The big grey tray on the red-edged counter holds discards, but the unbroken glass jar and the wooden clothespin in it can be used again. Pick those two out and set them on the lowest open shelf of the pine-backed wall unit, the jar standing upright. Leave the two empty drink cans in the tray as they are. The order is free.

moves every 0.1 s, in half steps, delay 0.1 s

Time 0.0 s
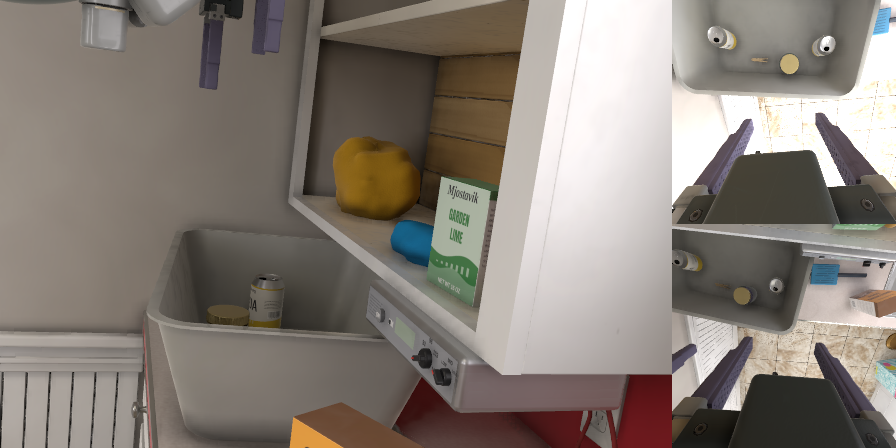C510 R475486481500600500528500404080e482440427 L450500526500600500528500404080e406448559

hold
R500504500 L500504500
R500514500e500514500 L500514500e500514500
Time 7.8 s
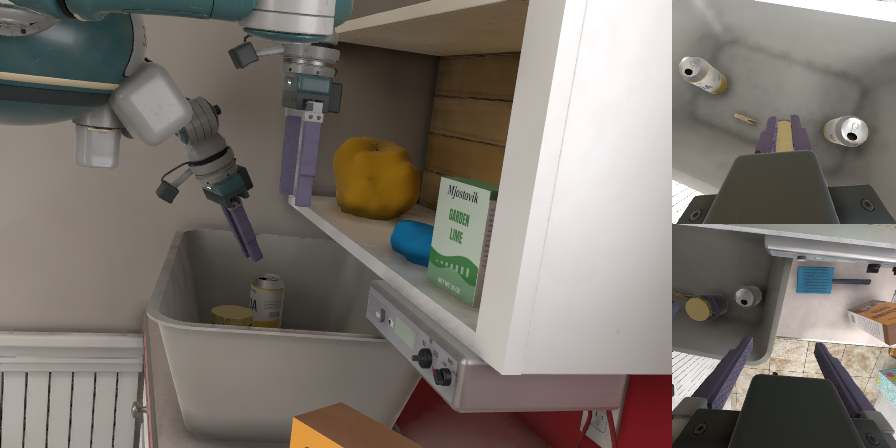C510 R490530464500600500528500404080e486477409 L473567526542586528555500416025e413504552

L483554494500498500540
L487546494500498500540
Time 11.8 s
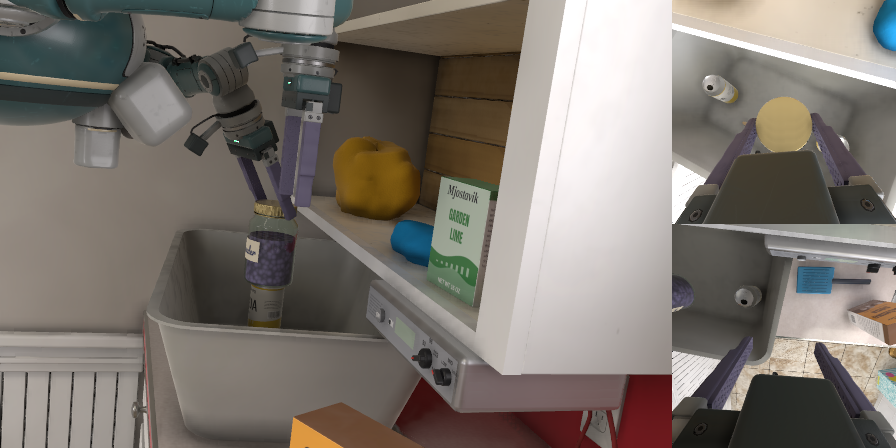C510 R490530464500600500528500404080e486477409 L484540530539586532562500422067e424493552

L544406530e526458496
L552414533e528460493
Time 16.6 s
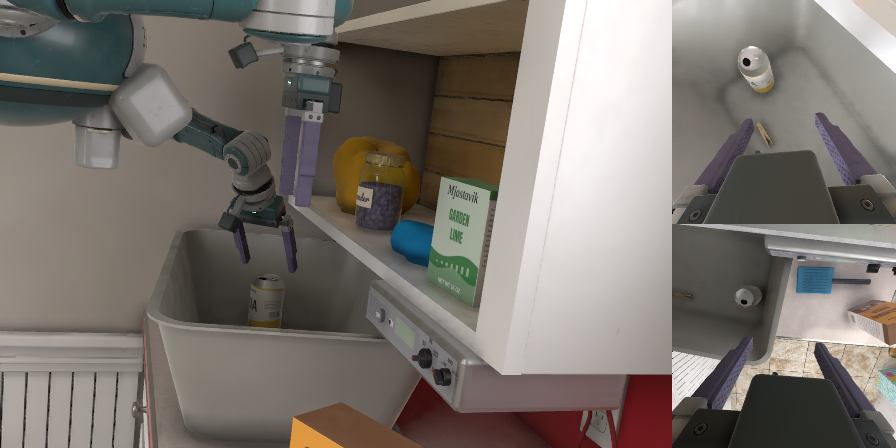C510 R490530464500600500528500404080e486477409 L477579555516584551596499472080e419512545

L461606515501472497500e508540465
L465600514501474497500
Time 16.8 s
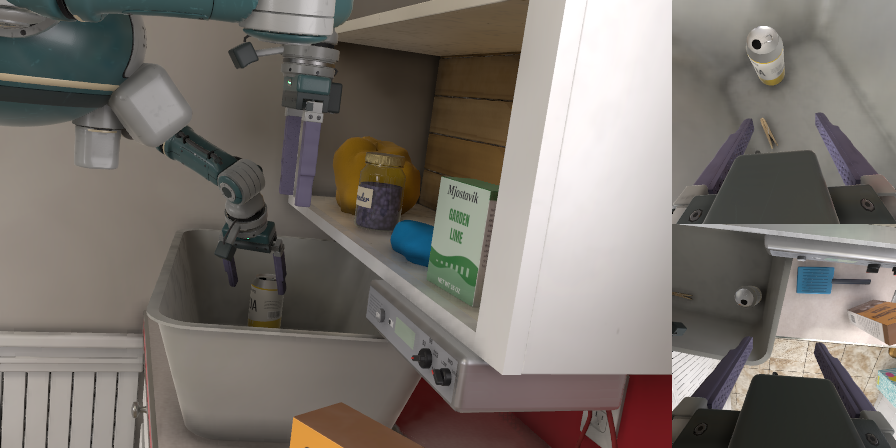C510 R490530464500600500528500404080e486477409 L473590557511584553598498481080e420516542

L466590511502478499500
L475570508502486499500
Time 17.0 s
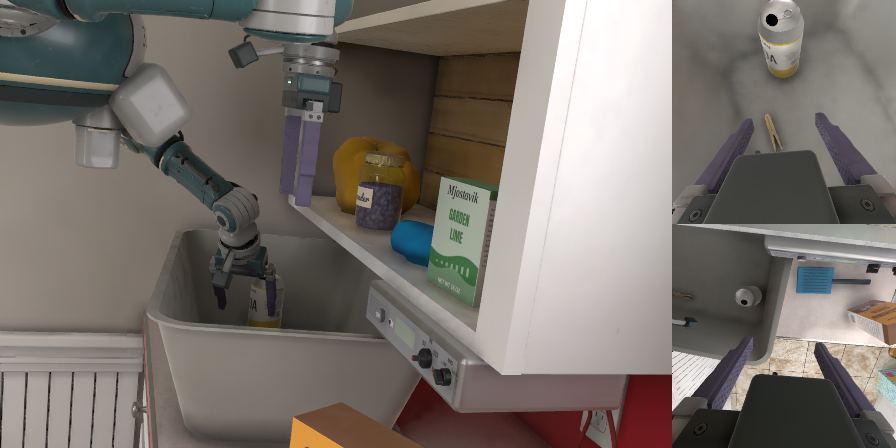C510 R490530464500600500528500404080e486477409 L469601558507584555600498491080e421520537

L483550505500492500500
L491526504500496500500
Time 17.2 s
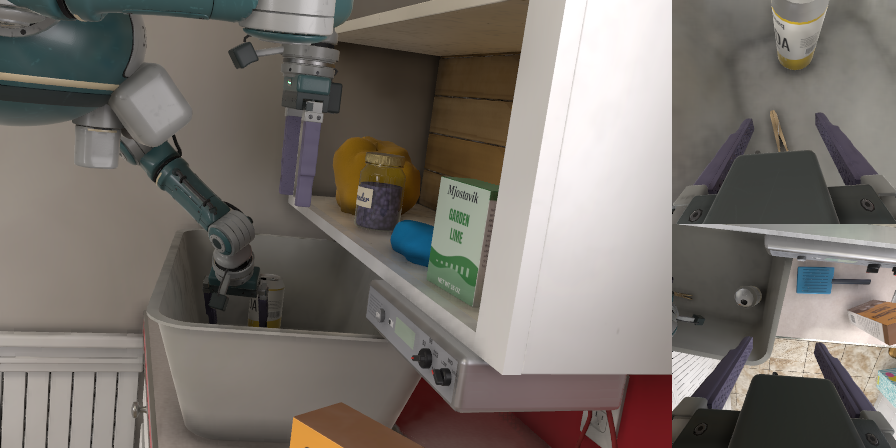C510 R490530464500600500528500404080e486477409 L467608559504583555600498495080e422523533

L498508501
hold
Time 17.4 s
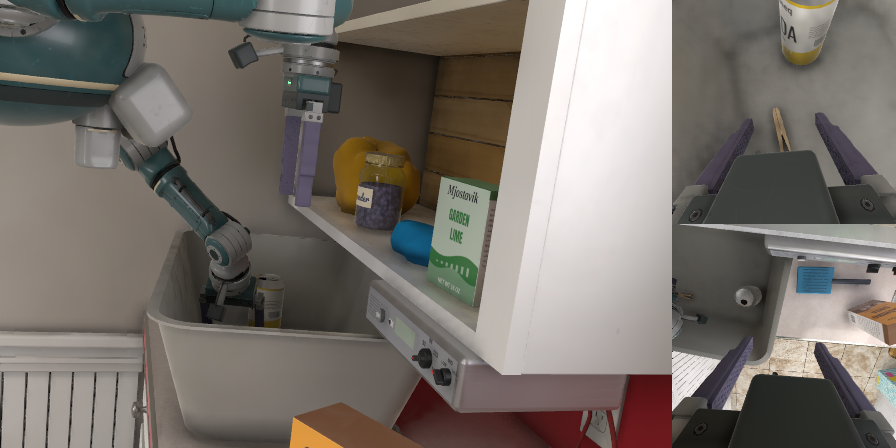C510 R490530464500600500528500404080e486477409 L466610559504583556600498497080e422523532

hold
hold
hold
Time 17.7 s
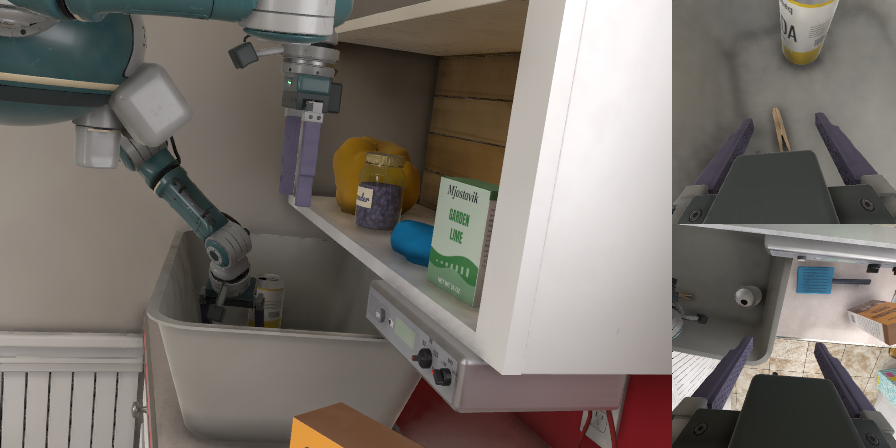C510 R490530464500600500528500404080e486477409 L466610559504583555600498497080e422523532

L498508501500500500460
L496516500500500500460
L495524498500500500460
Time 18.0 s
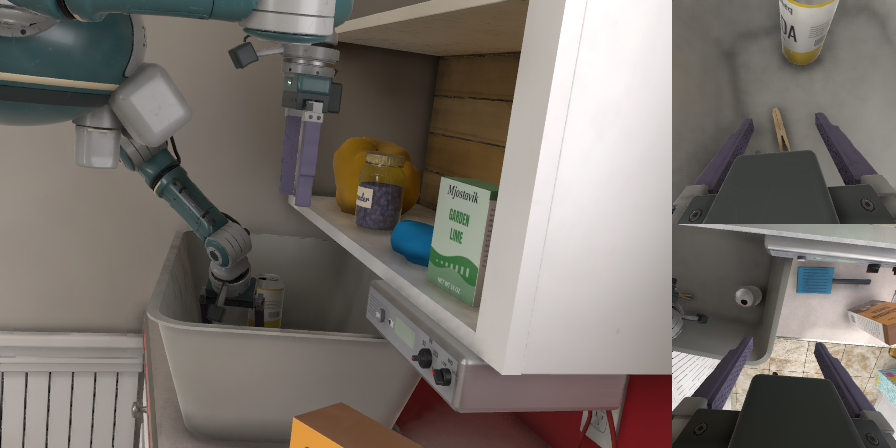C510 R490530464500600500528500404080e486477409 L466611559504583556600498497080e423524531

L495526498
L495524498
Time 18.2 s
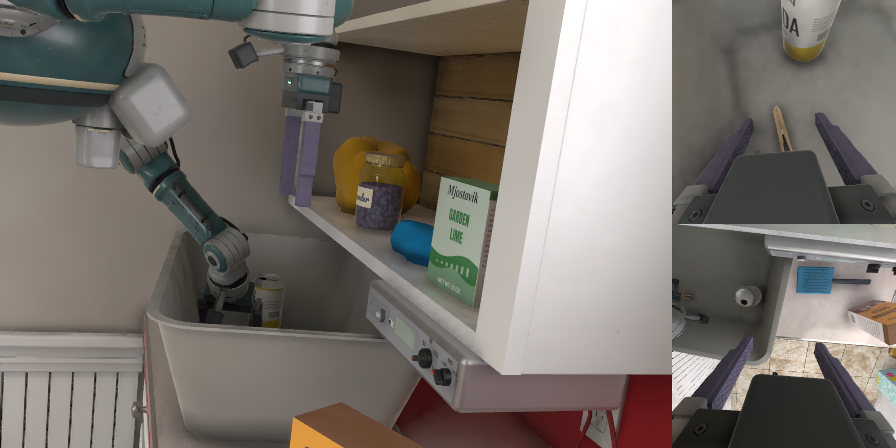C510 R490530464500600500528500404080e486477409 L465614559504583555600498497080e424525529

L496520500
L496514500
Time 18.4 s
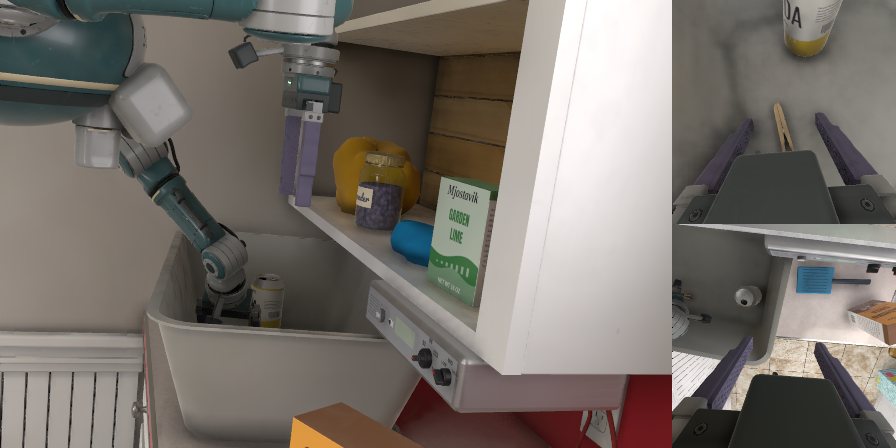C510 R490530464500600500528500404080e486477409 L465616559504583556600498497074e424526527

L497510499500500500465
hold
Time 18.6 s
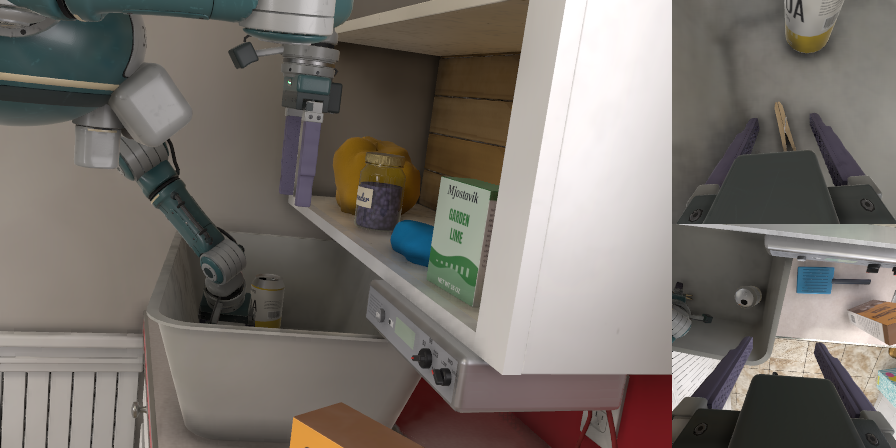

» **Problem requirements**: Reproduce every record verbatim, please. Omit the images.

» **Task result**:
The big grey tray on the red-edged counter holds discards, but the unbroken glass jar and the wooden clothespin in it can be used again. Pick those two out and set them on the lowest open shelf of the pine-backed wall unit, the jar standing upright. Leave the two empty drink cans in the tray as they are. The order is free.

moves every 0.1 s, in half steps, delay 0.1 s

Time 0.0 s
C510 R475486481500600500528500404080e482440427 L450500526500600500528500404080e406448559

hold
R500504500 L500504500
R500514500e500514500 L500514500e500514500
Time 7.8 s
C510 R490530464500600500528500404080e486477409 L473567526542586528555500416025e413504552

L483554494500498500540
L487546494500498500540
Time 11.8 s
C510 R490530464500600500528500404080e486477409 L484540530539586532562500422067e424493552

L544406530e526458496
L552414533e528460493
Time 16.6 s
C510 R490530464500600500528500404080e486477409 L477579555516584551596499472080e419512545

L461606515501472497500e508540465
L465600514501474497500
Time 16.8 s
C510 R490530464500600500528500404080e486477409 L473590557511584553598498481080e420516542

L466590511502478499500
L475570508502486499500
Time 17.0 s
C510 R490530464500600500528500404080e486477409 L469601558507584555600498491080e421520537

L483550505500492500500
L491526504500496500500
Time 17.2 s
C510 R490530464500600500528500404080e486477409 L467608559504583555600498495080e422523533

L498508501
hold
Time 17.4 s
C510 R490530464500600500528500404080e486477409 L466610559504583556600498497080e422523532

hold
hold
hold
Time 17.7 s
C510 R490530464500600500528500404080e486477409 L466610559504583555600498497080e422523532

L498508501500500500460
L496516500500500500460
L495524498500500500460
Time 18.0 s
C510 R490530464500600500528500404080e486477409 L466611559504583556600498497080e423524531

L495526498
L495524498
Time 18.2 s
C510 R490530464500600500528500404080e486477409 L465614559504583555600498497080e424525529

L496520500
L496514500
Time 18.4 s
C510 R490530464500600500528500404080e486477409 L465616559504583556600498497074e424526527

L497510499500500500465
hold
Time 18.6 s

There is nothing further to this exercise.